La proposition se compose de sept articles et deux dispositions et affecte différents domaines de la réglementation du logement et du sol. Le Consell considère que son contenu ne remplit pas les conditions nécessaires pour justifier un traitement abrégé.
Le monde local n'a pas non plus été consulté
Une autre des objections concerne la participation des entités locales. Le Consell souligne que le traitement n'a pas incorporé l'avis du Consell de Governs Locals, bien que l'initiative attribue certaines fonctions aux municipalités.
La proposition prévoit que les municipalités situées dans des zones de marché résidentiel tendu puissent établir des conditions sur la destination de certaines acquisitions de logement. En affectant directement les compétences municipales, l'organe consultatif considère que l'absence de cette consultation pose également un problème du point de vue de l'article 85 du Statut.
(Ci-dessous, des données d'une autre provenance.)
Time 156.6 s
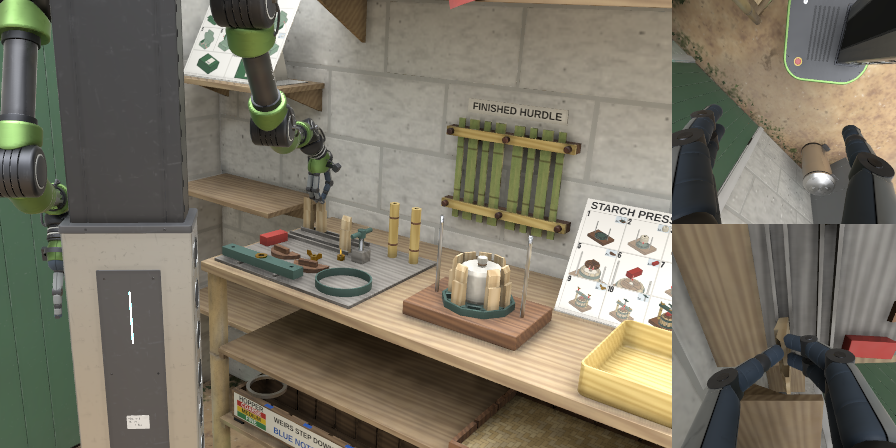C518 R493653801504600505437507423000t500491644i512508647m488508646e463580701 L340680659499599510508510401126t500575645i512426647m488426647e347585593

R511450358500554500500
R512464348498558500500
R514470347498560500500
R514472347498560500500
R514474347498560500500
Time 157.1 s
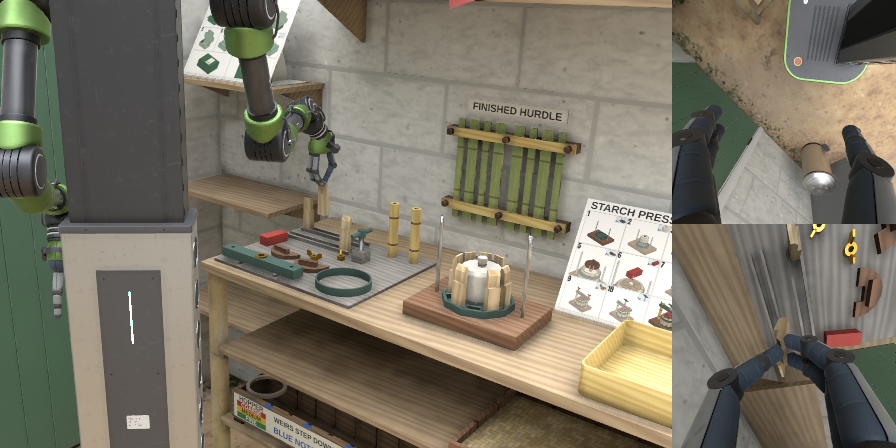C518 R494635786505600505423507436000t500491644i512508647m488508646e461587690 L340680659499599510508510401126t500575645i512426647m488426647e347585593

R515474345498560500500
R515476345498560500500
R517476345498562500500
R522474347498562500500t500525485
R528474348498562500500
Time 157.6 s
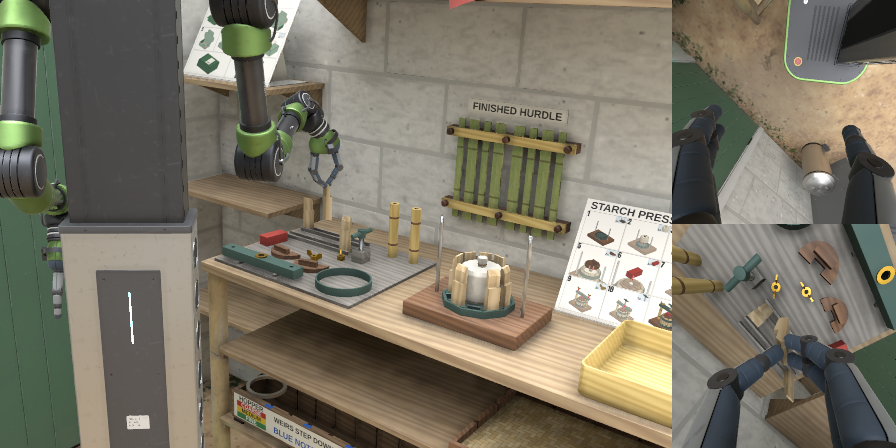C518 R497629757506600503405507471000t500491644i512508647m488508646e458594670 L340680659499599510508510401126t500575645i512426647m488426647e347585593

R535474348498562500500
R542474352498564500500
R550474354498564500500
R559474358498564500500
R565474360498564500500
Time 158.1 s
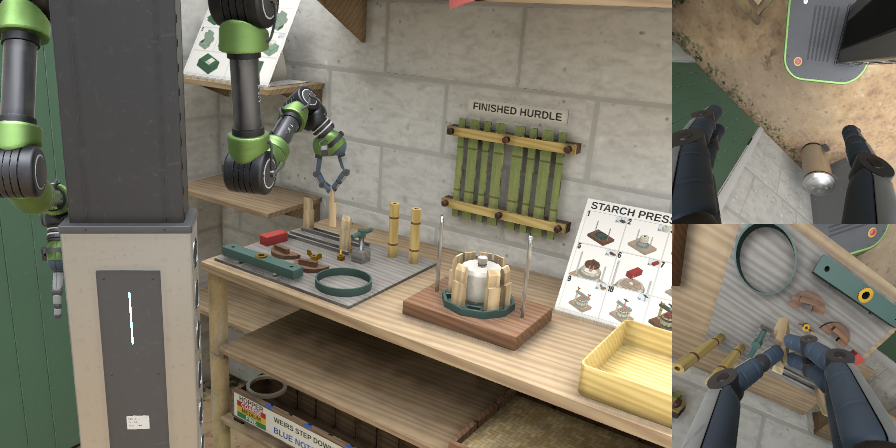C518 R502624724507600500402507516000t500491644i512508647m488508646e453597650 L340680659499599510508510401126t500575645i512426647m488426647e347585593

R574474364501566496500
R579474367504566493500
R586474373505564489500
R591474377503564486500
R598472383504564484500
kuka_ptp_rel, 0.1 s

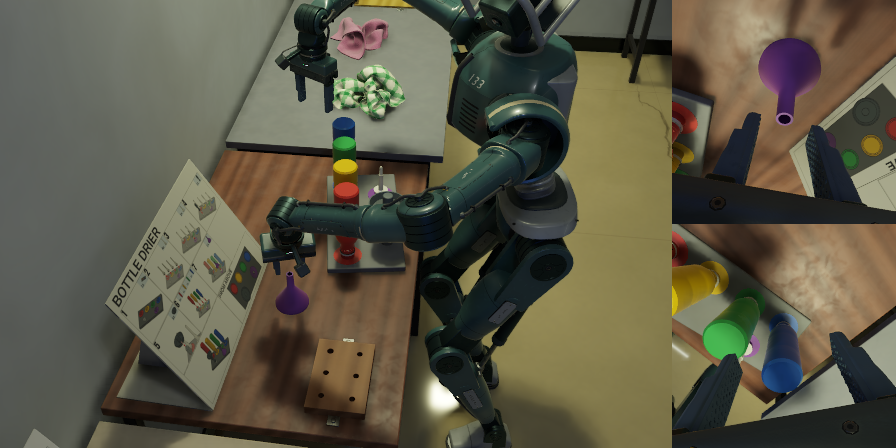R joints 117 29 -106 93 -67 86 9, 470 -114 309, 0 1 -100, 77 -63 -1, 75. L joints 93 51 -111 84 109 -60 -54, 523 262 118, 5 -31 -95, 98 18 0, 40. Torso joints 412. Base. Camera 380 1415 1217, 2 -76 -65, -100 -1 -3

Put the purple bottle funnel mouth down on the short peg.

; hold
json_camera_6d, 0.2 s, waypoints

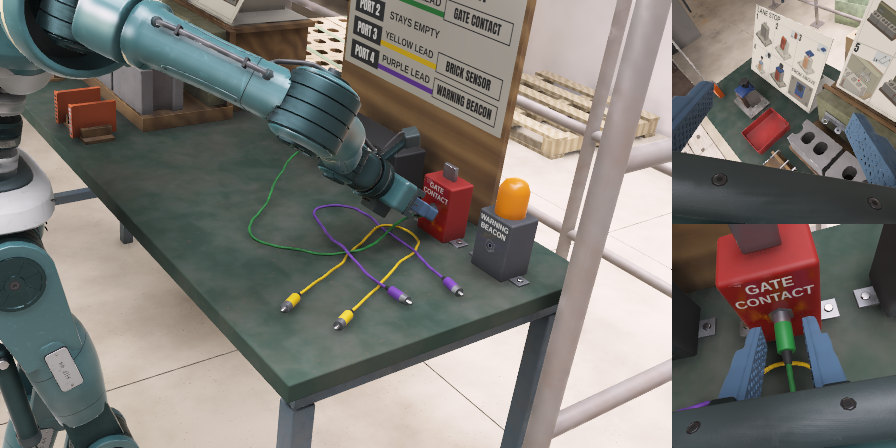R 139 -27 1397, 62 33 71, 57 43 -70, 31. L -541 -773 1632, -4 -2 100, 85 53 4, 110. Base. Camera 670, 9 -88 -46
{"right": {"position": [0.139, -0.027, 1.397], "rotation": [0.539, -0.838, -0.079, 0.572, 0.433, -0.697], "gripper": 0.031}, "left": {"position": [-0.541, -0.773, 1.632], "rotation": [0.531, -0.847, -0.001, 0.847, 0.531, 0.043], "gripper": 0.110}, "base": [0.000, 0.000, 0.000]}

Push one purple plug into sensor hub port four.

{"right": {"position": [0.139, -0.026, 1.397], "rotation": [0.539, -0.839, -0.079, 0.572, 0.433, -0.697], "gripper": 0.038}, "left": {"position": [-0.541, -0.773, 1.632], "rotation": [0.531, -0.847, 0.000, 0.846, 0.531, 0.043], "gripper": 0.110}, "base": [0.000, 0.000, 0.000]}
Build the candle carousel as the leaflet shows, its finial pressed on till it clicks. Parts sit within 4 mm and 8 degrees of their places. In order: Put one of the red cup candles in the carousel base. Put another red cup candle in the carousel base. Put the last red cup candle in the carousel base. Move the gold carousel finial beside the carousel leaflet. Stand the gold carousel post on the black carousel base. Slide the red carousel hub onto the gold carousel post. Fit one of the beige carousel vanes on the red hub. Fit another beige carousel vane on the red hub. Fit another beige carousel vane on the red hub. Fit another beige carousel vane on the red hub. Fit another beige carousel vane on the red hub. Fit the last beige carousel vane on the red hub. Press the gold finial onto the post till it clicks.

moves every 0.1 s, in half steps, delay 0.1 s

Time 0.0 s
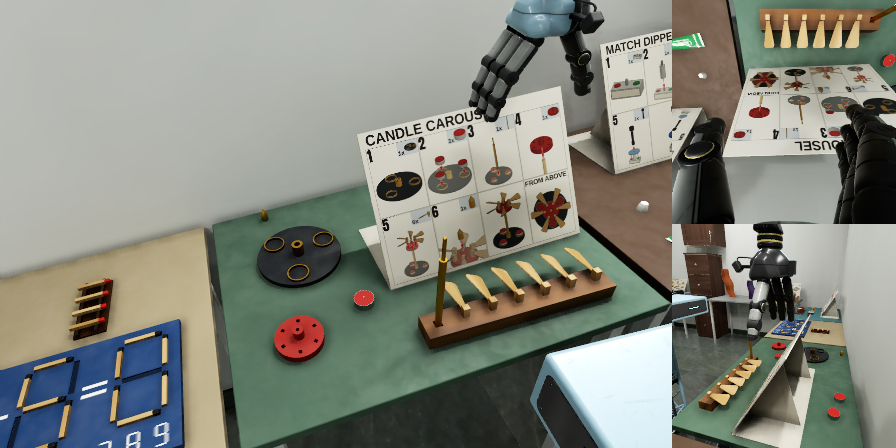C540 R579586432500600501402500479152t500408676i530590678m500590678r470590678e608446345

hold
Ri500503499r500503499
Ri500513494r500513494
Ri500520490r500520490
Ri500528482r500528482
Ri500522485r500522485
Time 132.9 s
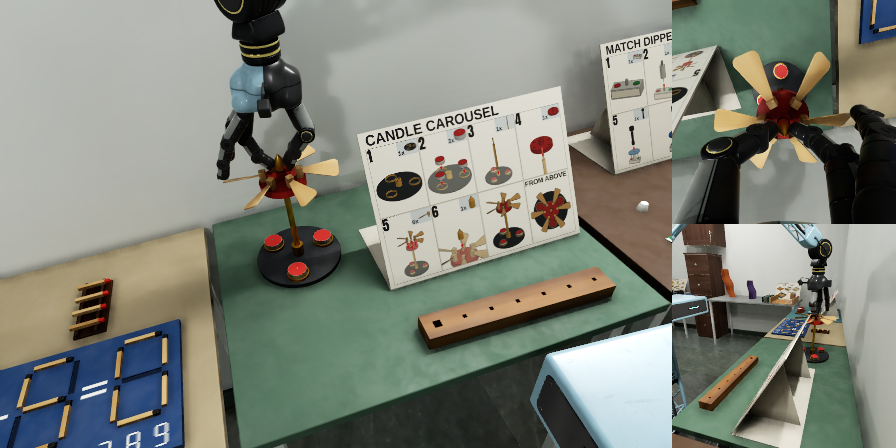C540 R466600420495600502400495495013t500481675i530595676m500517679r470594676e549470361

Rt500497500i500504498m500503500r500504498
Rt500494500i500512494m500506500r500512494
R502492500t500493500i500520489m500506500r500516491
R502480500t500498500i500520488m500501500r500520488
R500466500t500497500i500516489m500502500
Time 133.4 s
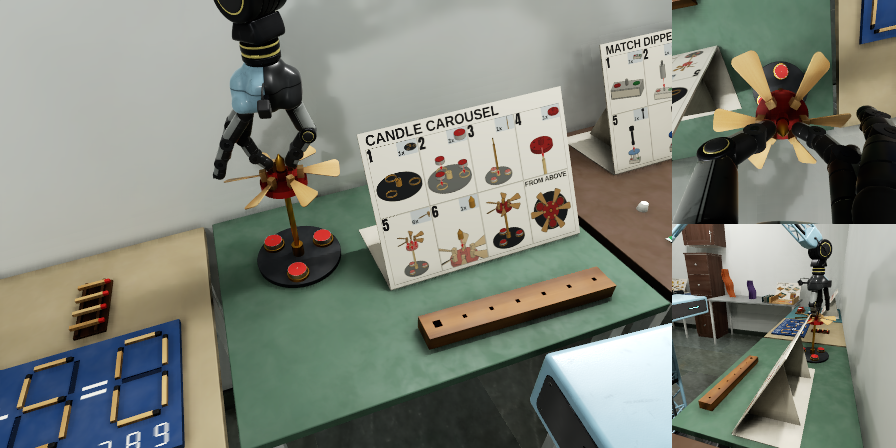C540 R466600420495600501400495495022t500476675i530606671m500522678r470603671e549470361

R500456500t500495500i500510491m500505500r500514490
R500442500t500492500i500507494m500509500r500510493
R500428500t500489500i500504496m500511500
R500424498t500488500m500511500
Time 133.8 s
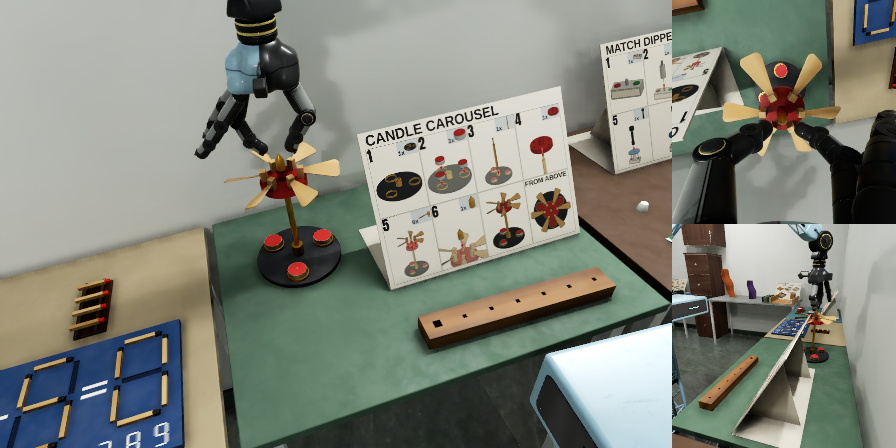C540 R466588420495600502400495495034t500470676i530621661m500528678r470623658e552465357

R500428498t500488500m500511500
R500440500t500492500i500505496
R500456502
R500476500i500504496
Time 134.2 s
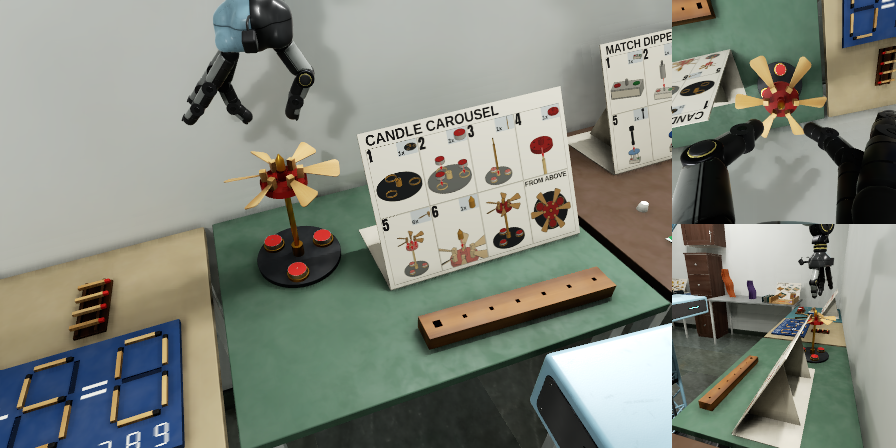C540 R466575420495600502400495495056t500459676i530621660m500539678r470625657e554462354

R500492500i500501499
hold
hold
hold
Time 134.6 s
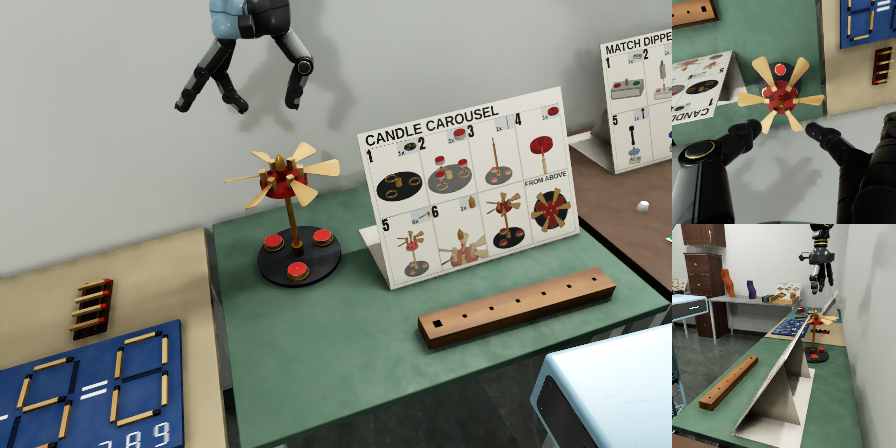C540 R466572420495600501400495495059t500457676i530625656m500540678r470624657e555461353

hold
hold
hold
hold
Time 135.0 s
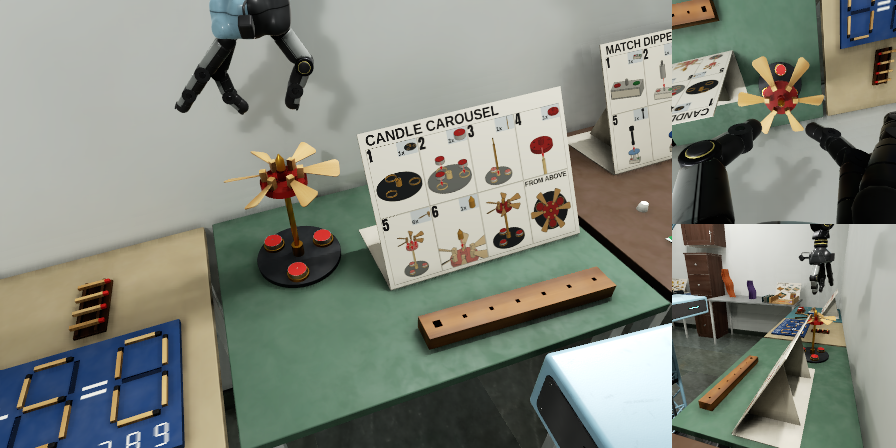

Une initiative liée à la politique de logement du Govern
Le rapport arrive à un moment où le Govern de Salvador Illa a placé le logement parmi ses principales zones d'action. La Generalitat a promu pendant la législature différentes mesures liées aux zones tendues, au logement public, aux limites de location et à la réglementation de certains usages des biens immobiliers.
La proposition contre la spéculation s'intègre dans ce scénario, bien que son autorité revienne à la CUP et que son parcours parlementaire dépende des soutiens qu'elle parvienne à rassembler. La conseillère au Logement, Sílvia Paneque, a indiqué après la connaissance du rapport que le Govern continuera à chercher des voies légales pour protéger l'accès au logement.
PP et Junts demandent son retrait
Le contenu de l'avis a provoqué la réaction des groupes qui s'étaient opposés à l'initiative. Le PP a réclamé au PSC de ne pas continuer avec une norme qui, selon les populaires, présente des problèmes de constitutionnalité. Junts a également souligné les conclusions relatives au droit de propriété, à la liberté d'entreprise et à la sécurité juridique et a remis en question tant le contenu de la proposition que la manière dont elle a été traitée.
L'Association des Promoteurs et Constructeurs de Bâtiments de Catalogne (APCE) a réclamé le retrait de l'initiative et a averti des effets que, à son avis, peut avoir une réglementation qui augmente l'incertitude juridique sur le marché immobilier.
Les Comuns maintiennent l'objectif
Les Comuns, l'un des groupes qui ont poussé les mesures contre l'achat spéculatif, ne partagent pas les conclusions du Consell. Leur leader parlementaire, Jéssica Albiach, a défendu que l'objectif de l'initiative n'est pas d'empêcher l'acquisition de logements, mais de réguler la destination de certains biens immobiliers pour éviter qu'ils ne soient utilisés à des fins spéculatives.
Les Comuns ont proposé de continuer à travailler avec les groupes favorables à limiter la concentration de logements entre les mains de grands investisseurs pour trouver une formule qui puisse surmonter les objections juridiques soulevées.
L'avis ne clôt pas la procédure
Le prononcé du Consell de Garanties Estatutàries ne suppose pas le retrait automatique de la proposition ni n'empêche le Parlement de continuer avec sa procédure. L'initiative reste ouverte dans le dossier 202-00076/15.
Les groupes parlementaires devront maintenant décider s'ils maintiennent le texte dans ses termes actuels, introduisent des modifications pour aborder les objections soulevées par l'organe consultatif ou reconsidèrent l'initiative. Le débat reste en attente de la réponse que donnera le Parlement aux questions constitutionnelles, statutaires et procédurales recueillies dans l'avis.